El sonido de un sable de luz cortó el aire y el general cayó al suelo con un gran agujero en el abdomen, los soldados, alarmados, apuntaron al viejo, pero Sion Syko fue más rápido, alzó su mano y rayos plateados salieron despedidos de sus dedos, electrocutando a sus rivales.
—¡Kriff! La Jedi no está aquí— maldijo entre dientes mientras apagaba su sable de luz escarlata.
Mientras tanto, en el espacio exterior, los destructores estelares abrieron fuego contra las naves corellianas. El ataque fue sorpresivo, los oficiales de la Alianza Galáctica intentaron reordenarse, pero sus Ala X fueron destruidas de a pocos por los furiosos cazas TIE. Kaydel Ko Connix palideció al ver como una nave calamari caía a la superficie del planeta, totalmente destruido.
—¡Retirada!— abrió un canal a Karé Kun, líder del escuadrón Negro— ¡Estamos perdiendo recursos, ordena una retirada antes que nos rodeen!
—Recibido.
—Preparen el salto Ajan Kloss. Es el lugar más cercano— exclamó Kaydel y miró a un chico de comunicaciones— Informa a todos que nos reuniremos en Ajan Kloss.

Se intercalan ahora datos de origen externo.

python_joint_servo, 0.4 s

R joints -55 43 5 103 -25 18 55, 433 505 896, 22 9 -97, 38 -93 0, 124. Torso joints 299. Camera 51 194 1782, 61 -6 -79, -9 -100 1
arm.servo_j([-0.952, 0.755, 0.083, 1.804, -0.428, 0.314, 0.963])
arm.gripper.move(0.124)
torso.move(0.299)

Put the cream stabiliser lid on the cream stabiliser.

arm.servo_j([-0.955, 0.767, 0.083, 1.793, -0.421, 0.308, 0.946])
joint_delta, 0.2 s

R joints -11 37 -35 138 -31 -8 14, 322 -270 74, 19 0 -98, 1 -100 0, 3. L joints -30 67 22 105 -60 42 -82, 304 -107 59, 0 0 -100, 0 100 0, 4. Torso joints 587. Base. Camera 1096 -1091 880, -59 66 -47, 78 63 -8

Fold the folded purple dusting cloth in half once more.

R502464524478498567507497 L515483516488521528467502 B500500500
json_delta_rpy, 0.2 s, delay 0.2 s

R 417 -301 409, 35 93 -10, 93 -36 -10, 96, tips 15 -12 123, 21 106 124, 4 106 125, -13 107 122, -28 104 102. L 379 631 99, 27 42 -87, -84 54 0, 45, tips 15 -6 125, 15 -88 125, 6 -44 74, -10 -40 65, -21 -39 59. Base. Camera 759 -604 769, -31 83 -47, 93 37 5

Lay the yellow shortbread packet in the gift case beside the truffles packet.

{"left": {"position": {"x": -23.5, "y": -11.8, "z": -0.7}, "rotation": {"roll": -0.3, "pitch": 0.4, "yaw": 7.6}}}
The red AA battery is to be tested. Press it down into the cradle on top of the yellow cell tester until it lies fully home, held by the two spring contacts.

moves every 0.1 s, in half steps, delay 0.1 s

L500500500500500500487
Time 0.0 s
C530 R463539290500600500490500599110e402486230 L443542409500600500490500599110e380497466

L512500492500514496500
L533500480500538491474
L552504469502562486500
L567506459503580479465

El Princesa Leia giró para cubrir la retirada, Kaydel intentó contactar con el equipo a tierra, pero no recibía ninguna respuesta; dándolo por muerto, cortó la comunicación.
Los Ala X regresaron a la nave calamari mientras las naves corellianas abrieron fuego contra los destructores, y una vez que todos saltaron al hiper espacio, los corellianos hicieron lo mismo.

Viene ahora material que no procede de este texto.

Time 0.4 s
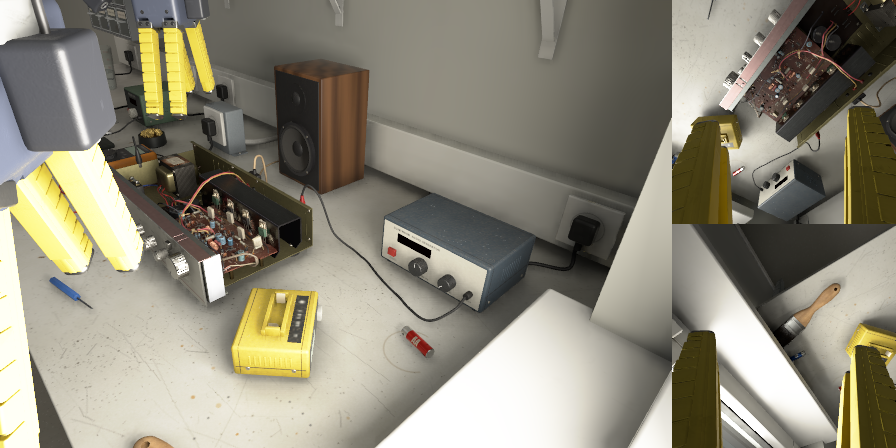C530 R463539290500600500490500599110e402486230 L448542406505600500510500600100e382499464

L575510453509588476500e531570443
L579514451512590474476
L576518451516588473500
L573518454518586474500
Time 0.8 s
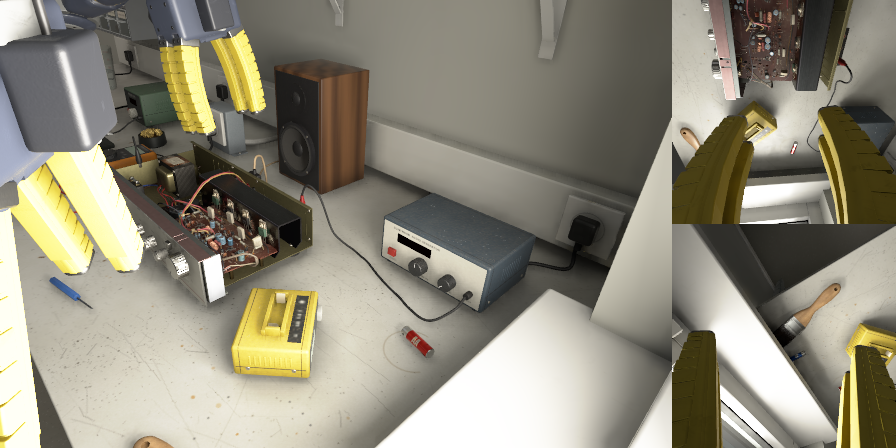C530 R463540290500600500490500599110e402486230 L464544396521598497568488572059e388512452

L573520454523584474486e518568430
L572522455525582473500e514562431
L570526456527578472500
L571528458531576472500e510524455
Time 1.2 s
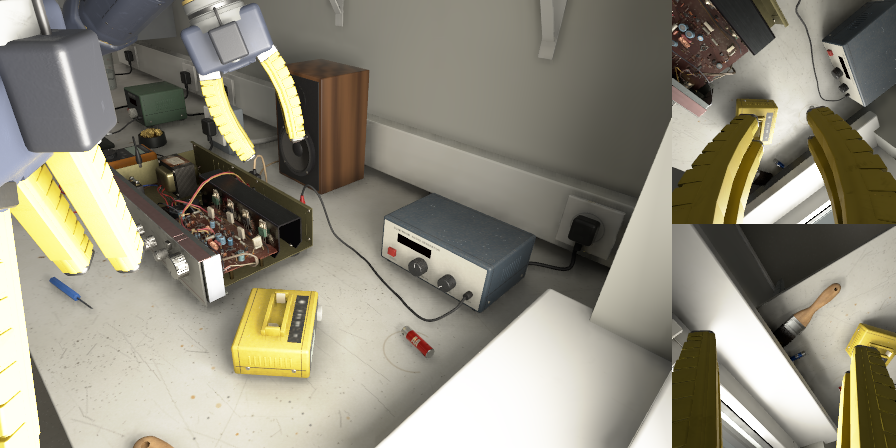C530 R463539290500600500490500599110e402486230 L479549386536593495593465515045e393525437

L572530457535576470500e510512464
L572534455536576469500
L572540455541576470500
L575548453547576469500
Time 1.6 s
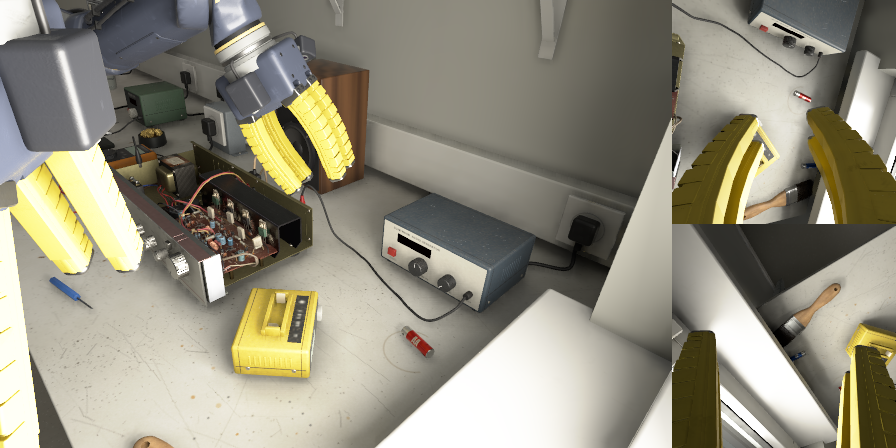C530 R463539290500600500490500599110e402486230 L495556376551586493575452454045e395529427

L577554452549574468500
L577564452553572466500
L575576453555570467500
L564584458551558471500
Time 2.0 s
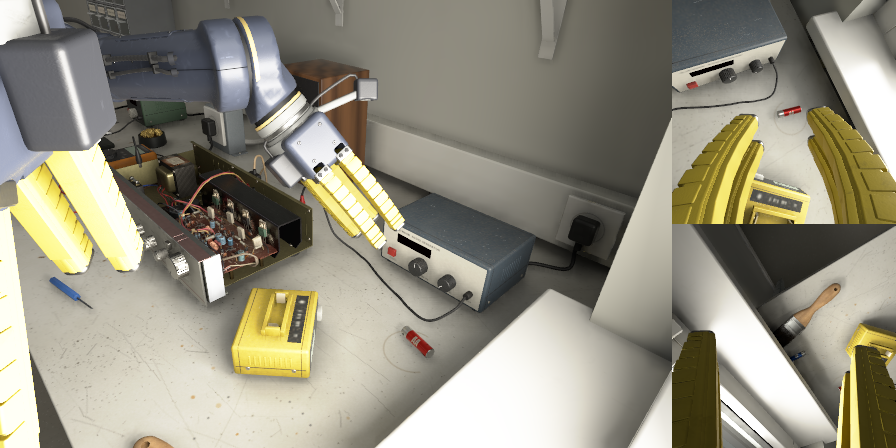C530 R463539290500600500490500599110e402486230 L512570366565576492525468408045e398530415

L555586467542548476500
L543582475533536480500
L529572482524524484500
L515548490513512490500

El oficial de la Primera Orden, observó el escape de la Resistencia desde la pasarela del destructor estelar, abrió un canal donde se vio una figura holográfica azul.
—Moff Packstar, la Resistencia ha huido.
—Muy bien hecho, aseguren la zona y estén preparados para un contra ataque. Es probable que regresen una vez que se han reagrupado.
—De acuerdo, señor.
—Señor— exclamó un alférez acercándose con marcialidad— Hemos recibido un mensaje desde Orinda.

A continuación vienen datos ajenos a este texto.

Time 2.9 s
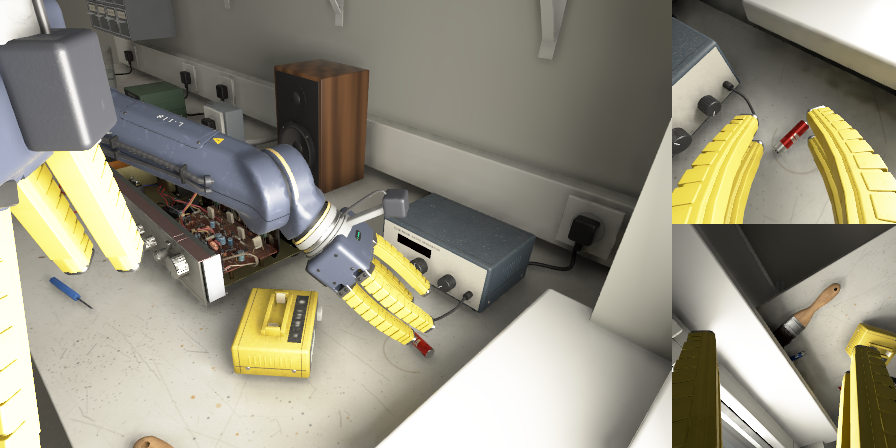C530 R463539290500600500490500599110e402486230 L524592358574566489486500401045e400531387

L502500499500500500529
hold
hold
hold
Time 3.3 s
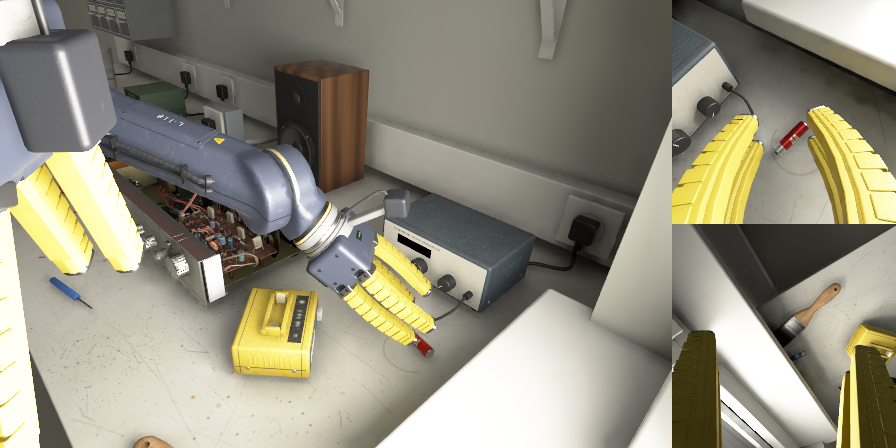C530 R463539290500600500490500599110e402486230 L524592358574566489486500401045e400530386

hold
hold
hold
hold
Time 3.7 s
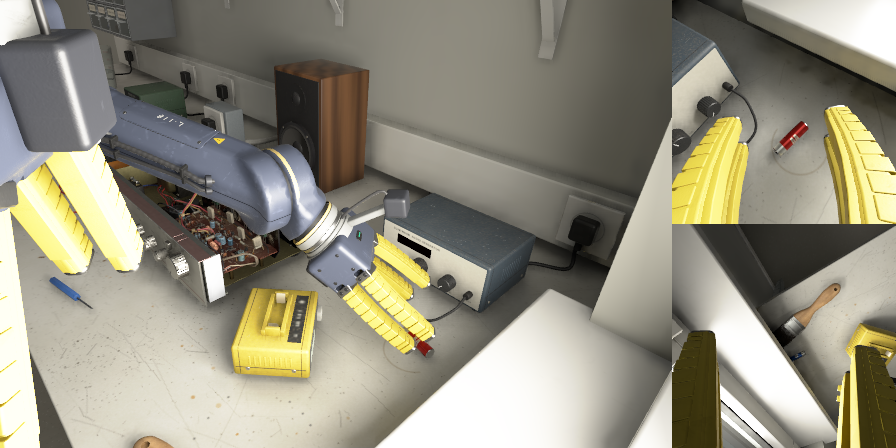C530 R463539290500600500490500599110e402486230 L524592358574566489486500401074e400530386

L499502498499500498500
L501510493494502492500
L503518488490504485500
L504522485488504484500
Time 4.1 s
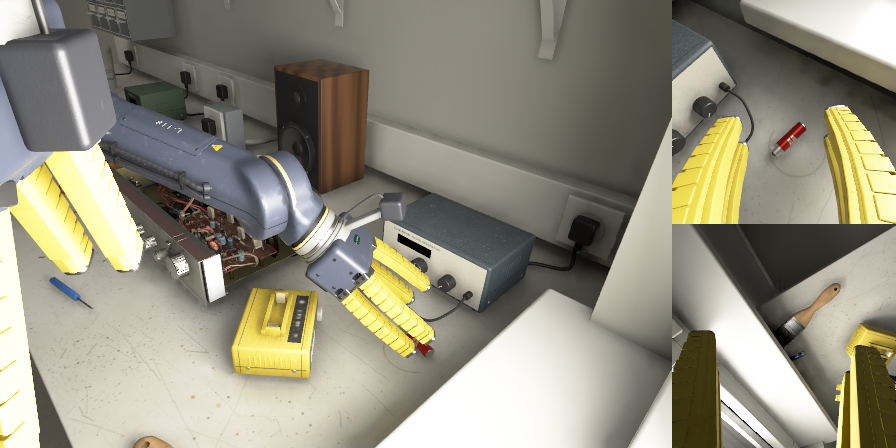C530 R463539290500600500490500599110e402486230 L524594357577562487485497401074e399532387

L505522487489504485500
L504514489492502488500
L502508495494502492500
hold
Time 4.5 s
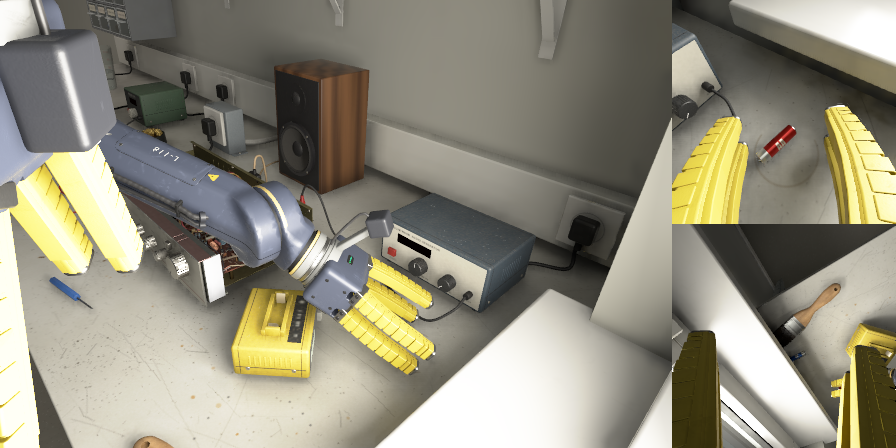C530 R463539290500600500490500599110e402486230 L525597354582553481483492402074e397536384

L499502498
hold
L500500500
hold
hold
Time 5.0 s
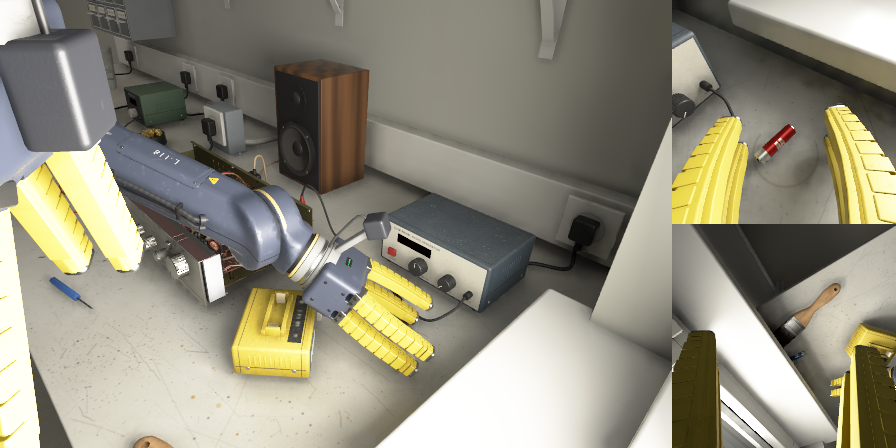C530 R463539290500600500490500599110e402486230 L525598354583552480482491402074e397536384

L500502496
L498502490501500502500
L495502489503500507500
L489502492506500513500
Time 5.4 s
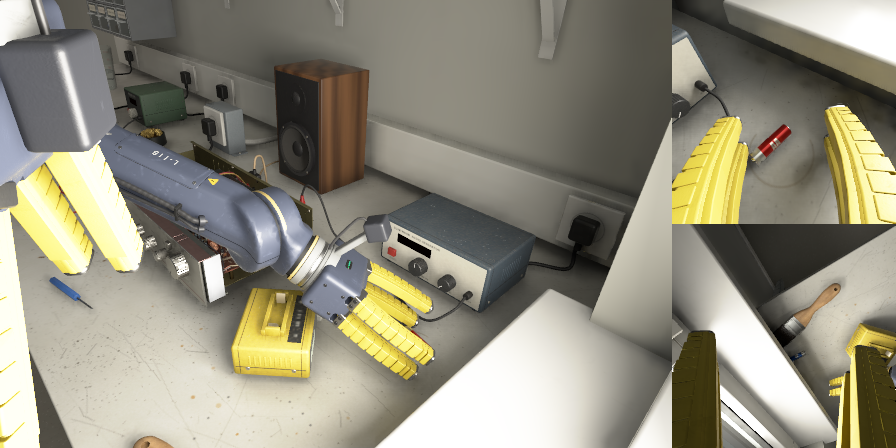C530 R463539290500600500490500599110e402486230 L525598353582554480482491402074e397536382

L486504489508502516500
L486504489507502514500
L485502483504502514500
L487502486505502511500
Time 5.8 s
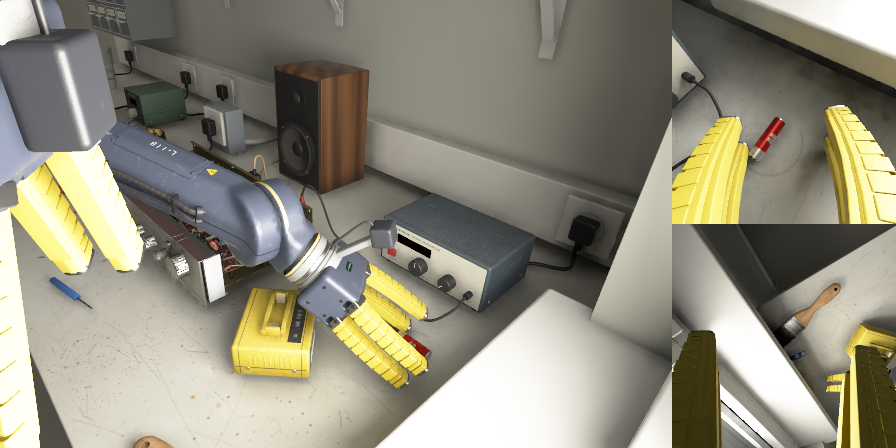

—Adelante— exclamó el oficial y nuevamente, otra figura azulada pero esta vez era el anciano— Soy Syko, estuve aquí cuando el equipo anterior fue aniquilado. Estoy seguro que mi objetivo no estará aquí así que pido subirme a una de sus naves para irme a Borosk.
El oficial recordó que era el anciano que contrató el finado moff Hawalto, apagó el intercom y ordenó a sus oficiales a recogerlo en Orinda.
De vuelta en Ossus; Poe y Rey avanzaban hacia el Halcón; cuando el piloto puso un pie en la rampa, Rey se giró hacia Gawyn, quién estaba cerca de ellos.
—Me gustaría que te unieras.
—¿Yo? No lo sé…
—Gawyn— exclamó Rey dando un paso adelante— No he conocido a otro sintiente que no sea mi amigo Finn y Jannah. Siento que nos serias muy útil, tú has recibido entrenamiento de la antigua Orden Jedi.
—Sí, es verdad— exclamó Gawyn— Mi maestro me dijo que mi entrenamiento terminó, pero en realidad no siento así. Sé defenderme, sé cómo percibir a otros seres vivos estando muy lejos de mi radio de detección.
—¿Te preocupa la biblioteca?— exclamó Poe, Gawyn se mantuvo en silencio por unos segundos.
—¿Por qué no? La biblioteca estará a salvo. Además, son los únicos que saben de la existencia de la biblioteca. Me uniré, pero debo llevarme unas cosas.
—No te preocupes por eso, te ayudaré— exclamó Poe.
Rey vio como el piloto y Gawyn iban hacia la biblioteca, sintió algo pesado en la boca del estómago, pero decidió ignorarlo, se sentó en la rampa y abrió su morral, donde sacó un libro que contaba la historia y hazañas de Nomi Sunrider.